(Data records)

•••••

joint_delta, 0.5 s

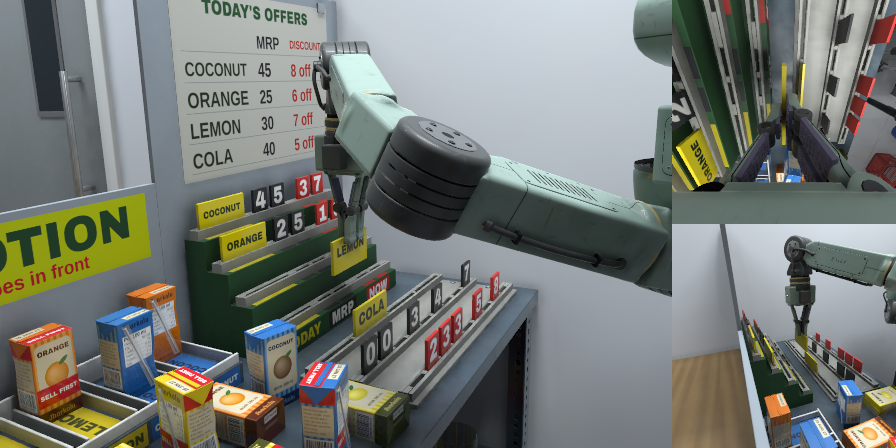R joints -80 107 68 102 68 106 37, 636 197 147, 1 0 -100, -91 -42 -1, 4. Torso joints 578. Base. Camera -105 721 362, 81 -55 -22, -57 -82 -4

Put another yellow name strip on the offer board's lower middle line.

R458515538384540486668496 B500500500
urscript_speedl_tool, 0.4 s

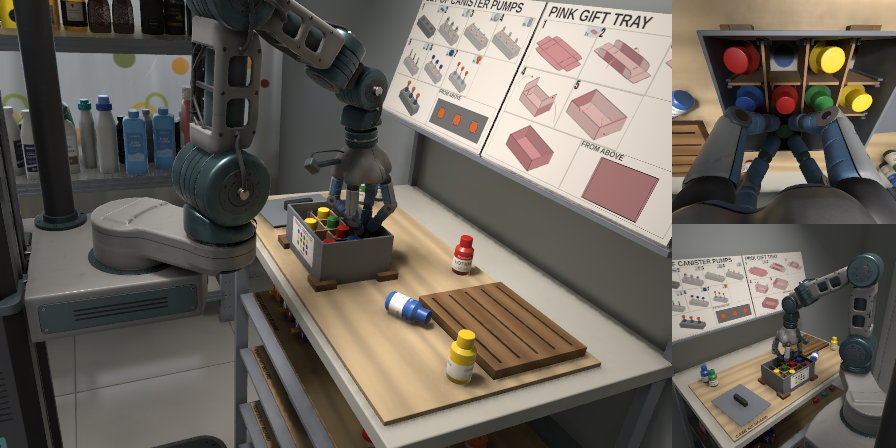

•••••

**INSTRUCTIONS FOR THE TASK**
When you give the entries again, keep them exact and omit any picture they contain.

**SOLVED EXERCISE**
joint_delta, 0.5 s

R joints -80 107 68 102 68 106 37, 636 197 147, 1 0 -100, -91 -42 -1, 4. Torso joints 578. Base. Camera -105 721 362, 81 -55 -22, -57 -82 -4

Put another yellow name strip on the offer board's lower middle line.

R458515538384540486668496 B500500500
urscript_speedl_tool, 0.4 s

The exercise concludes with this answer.